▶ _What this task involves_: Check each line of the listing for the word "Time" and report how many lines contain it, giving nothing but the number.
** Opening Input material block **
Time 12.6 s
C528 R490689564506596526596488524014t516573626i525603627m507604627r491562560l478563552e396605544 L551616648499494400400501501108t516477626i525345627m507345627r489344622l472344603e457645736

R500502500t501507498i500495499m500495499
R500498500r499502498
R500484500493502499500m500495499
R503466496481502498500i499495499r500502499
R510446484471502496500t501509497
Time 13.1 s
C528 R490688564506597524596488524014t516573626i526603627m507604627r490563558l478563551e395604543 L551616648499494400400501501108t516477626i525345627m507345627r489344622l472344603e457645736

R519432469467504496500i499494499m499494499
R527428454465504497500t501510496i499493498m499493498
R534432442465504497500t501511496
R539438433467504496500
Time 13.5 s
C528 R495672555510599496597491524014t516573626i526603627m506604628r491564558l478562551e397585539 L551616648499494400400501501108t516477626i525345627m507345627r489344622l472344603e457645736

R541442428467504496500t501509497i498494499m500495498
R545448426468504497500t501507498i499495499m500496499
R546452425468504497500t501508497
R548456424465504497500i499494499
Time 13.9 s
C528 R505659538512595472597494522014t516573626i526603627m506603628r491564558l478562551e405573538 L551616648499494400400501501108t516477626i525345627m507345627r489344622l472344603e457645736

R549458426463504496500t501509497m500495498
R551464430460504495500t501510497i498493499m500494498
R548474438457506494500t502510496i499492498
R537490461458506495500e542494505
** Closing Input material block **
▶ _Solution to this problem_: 4